Study links leadership skills with escape rooms success

On reviewing data from 1,381 teams at Mystery Escape Rooms, initial findings from university researchers at Carnegie Mellon University show that the most successful teams have collaborative leaders, open communication and diverse teammates.

Mystery Escape Room started with on-location teambuilding experiences in 2014 but dramatically increased online escape room experiences after the pandemic. Whether online or in-person, live facilitators guide teams of four to twelve people to work together, discover clues and solve a mystery in order to escape different-themed rooms before time runs out.

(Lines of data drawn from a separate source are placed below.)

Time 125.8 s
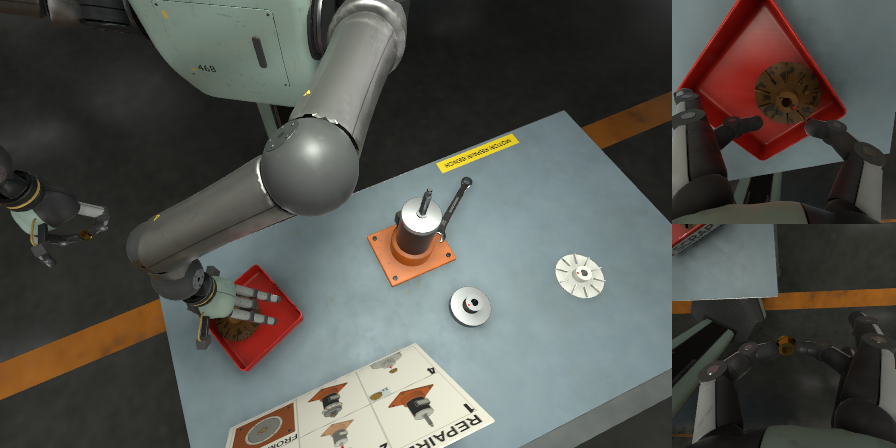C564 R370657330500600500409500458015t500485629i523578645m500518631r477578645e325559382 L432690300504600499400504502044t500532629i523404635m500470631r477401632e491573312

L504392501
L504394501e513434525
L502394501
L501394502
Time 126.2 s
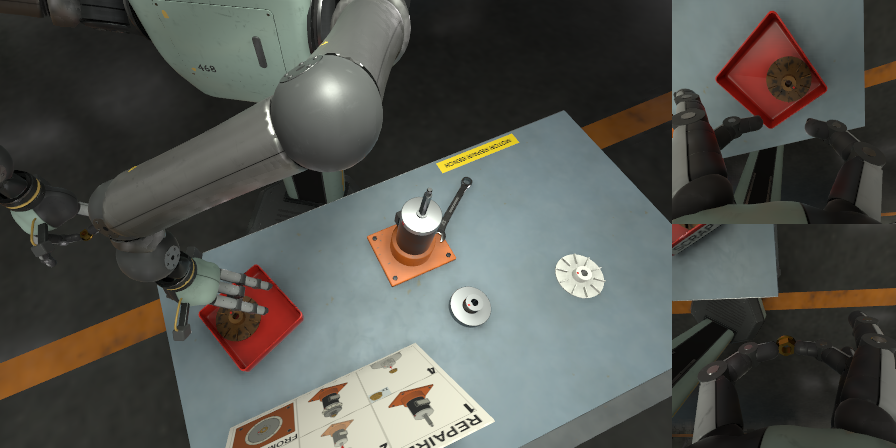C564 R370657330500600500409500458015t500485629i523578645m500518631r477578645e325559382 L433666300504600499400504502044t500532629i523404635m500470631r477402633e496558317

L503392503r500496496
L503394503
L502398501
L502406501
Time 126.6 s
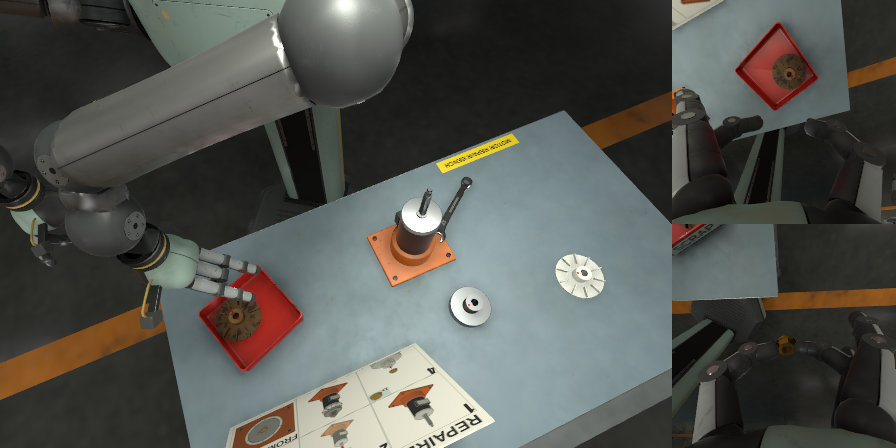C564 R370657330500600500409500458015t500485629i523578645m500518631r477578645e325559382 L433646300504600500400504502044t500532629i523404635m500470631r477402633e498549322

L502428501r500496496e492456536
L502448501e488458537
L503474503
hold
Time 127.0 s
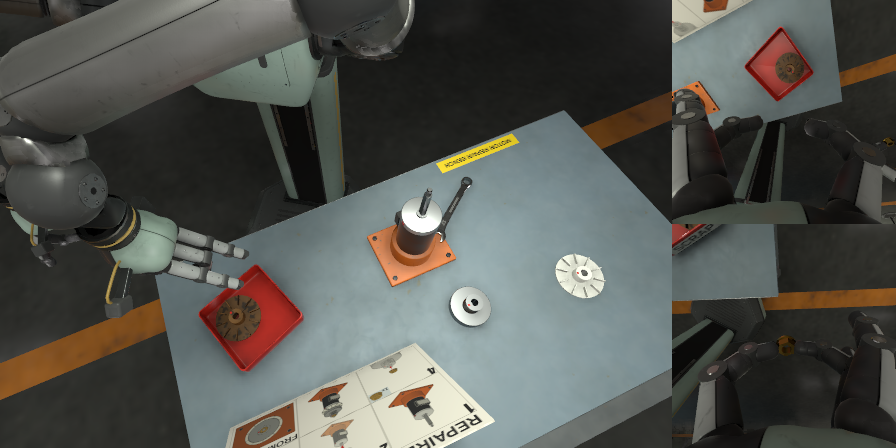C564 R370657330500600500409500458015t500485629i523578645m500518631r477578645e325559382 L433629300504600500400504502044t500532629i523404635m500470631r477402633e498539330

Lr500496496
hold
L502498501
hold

Mystery Escape Room collected data from extensive observations involving more than 5,100 teams–the world’s largest database on team performance research. Here are some of the initial observations:

  • The most successful leaders are inclusive while the least productive have leaders who are either too heavy-handed or too hands-off.
  • The teams that complete the most escapes are made of strangers (45%); followed by friends (41%); corporate teams (38%); and then families (33%).
  • The best teams have an even balance of male and female teammates while the least effective teams are either all-male or all-female.
  • Teams fare worst when participants “need help but don’t ask for it” and teams that do best have good organization, motivation and the ability to “divide and conquer.”
  • The most effective teams are about twice as fast as the average corporate team.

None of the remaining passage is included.